Desde entonces, los académicos y los autodidactas comenzaron a preguntarse ¿por qué razón –si el gen egoísta solo está basado en el impulso natural de tener bienes y cosas, y con ello obtener poder de reconocimiento social– existe también el rechazo a los “diferentes”? ¿Por qué son rechazados los negros en Europa, en Norteamérica, en Suramérica y en nuestro país? ¿Por qué son rechazados los indígenas? ¿Por qué se rechaza a los inmigrantes, si estos son de todas las razas y regiones?


Para estos casos citados parecía no haber explicación bajo la teoría del gen egoísta, hasta cuando la española Adela Cortina, hacia 2006 aclaró –no importa si por una vía distinta a la de Dawkins– que el gen egoísta es también la causa por la que rechazamos a los negros, a los indígenas, a los inmigrantes y a quienes huyen de un pueblo en guerra. Y es así única y estrictamente porque estas poblaciones mentadas no poseen nada, porque son rechazables.
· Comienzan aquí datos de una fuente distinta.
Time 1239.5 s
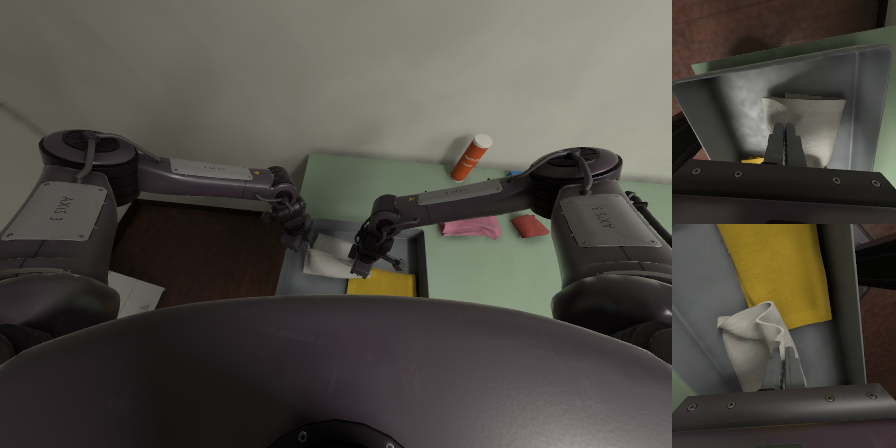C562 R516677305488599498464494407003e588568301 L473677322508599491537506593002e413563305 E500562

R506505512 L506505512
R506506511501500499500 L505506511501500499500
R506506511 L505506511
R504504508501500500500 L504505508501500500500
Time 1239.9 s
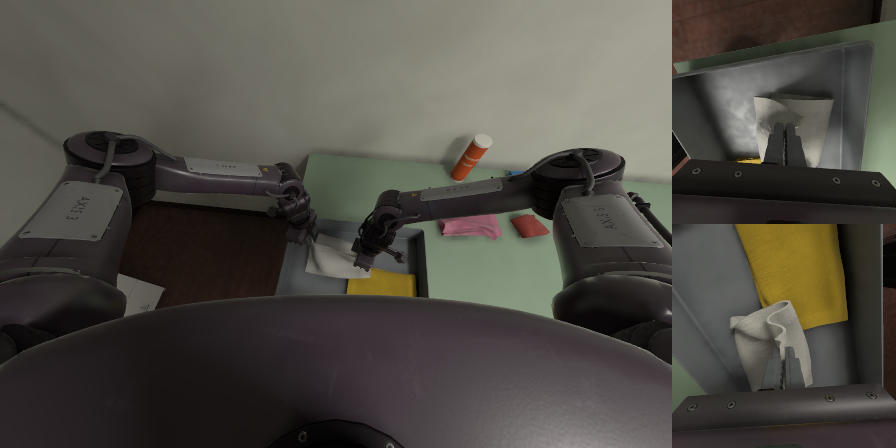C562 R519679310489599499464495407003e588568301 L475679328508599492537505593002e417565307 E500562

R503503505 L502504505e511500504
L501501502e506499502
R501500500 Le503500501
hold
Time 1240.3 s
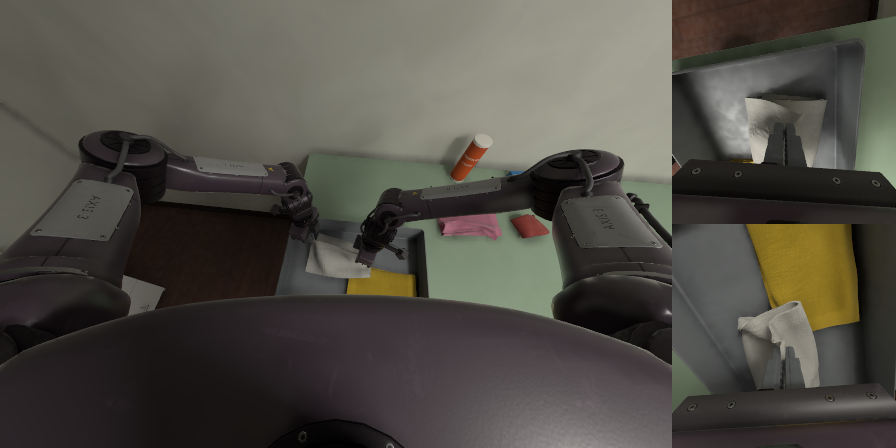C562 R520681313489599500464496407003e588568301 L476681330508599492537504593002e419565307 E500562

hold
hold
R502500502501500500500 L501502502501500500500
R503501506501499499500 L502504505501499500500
A esta nueva interpretación de las razones que explican la inequidad y que reafirman la teoría de Dawkins, Adela Cortina la denominó “aporofobia”, que no es otra cosa que el rechazo a los pobres. Una conducta social que en Colombia pareció ser el sentimiento dominante de los gobiernos anteriores a este que comienza, y también el sentimiento dominante de las élites sociales que, con sus maneras de gobernar –en el caso de los presidentes– o con sus modos de ejercer la cultura –en el caso de las élites– han maltratado a los pobres por muchos años.
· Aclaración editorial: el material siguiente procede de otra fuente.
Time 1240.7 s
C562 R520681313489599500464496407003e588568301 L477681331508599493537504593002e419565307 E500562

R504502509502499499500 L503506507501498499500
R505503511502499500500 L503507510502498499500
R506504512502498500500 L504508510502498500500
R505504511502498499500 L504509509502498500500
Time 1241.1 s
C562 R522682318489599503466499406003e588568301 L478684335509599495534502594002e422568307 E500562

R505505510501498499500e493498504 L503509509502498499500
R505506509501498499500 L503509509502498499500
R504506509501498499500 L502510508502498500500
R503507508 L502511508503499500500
Todo esto nos lleva a concluir que el pueblo colombiano eligió a Gustavo Petro como su presidente solo porque el trasunto y concreciones de su programa de gobierno están basados en la creencia de que las observaciones sobre la injusticia y la inequidad social –advertidas por filósofos, por juristas y por quienes, desde sus distintas áreas de conocimiento ejercen la sensatez– deben ser de una vez por todas reivindicadas.


Con el gobierno de Petro se avizora el fin de la aporofobia en Colombia, porque si se trata de un problema de inequidad, por mala distribución de las riquezas, basta solo tener la decisión de volver a barajar el juego y repartirlo debidamente, no importa con qué tipo de criterio, pero siempre basado en los dictados de la justicia.


 

*Las opiniones expresadas en esta publicación son de exclusiva responsabilidad de la persona que ha sido su autora y no necesariamente representan la posición de la Fundación Paz & Reconciliación al respecto.